Abb. 8. Anisandrus maiche - ursprünglich in Ostasien beheimatet - konnte 2022 aus Fallen im Tessin bestimmt werden. Foto: Waldschutz Schweiz
Was darüber hinaus noch unternommen wird
Die Gebietsüberwachung ist aber nur ein Teil der Überwachung von bgSO in der Schweiz. Wichtig ist, dass Berufungsgruppen im Wald und in der grünen Branche über das Thema informiert sind, um diese Organismen und deren Symptome erkennen und melden zu können.
- Dafür wurden an der WSL spezifische Factsheets erarbeitet, welche hier zu finden sind.

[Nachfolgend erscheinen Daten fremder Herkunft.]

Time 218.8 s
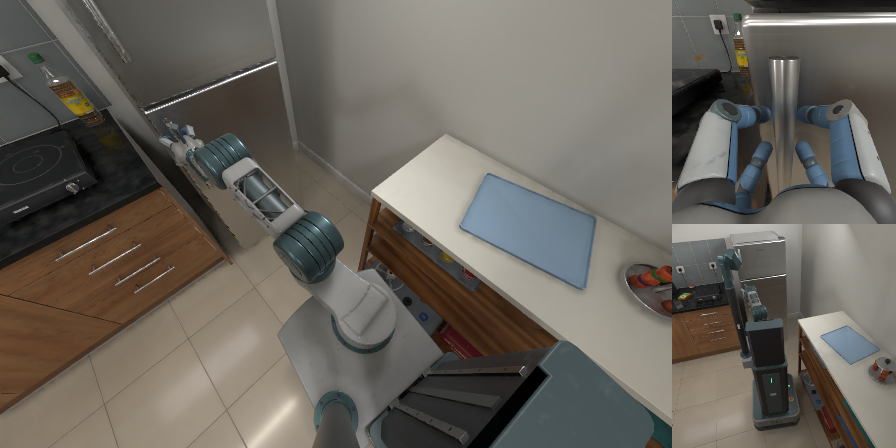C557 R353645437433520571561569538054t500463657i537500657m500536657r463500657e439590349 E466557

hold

Zudem gibt es für invasive asiatische Laubholzbockkäferarten ein Merkblatt sowie zwei Praxishilfen (Symptomerkennung für die Praxis, Bestimmungshilfe).
- Weitere Informationen wie die aktuelle Befallssituation der überwachten Organismen sind auf der Webseite des BAFU erhältlich.
- Zudem führen die Forschungseinheit Waldgesundheit und biotische Interaktionen der WSL und das BAFU diverse Kurse und Schulungen durch, um die Praxis mit Informationen, Anschauungsmaterial und Übungen fit zu machen für die wichtige Früherkennung und unterstützt ggf. die Kantone bei der Bekämpfung sowie bei Schulungen, Presse- und Öffentlichkeitsarbeit etc.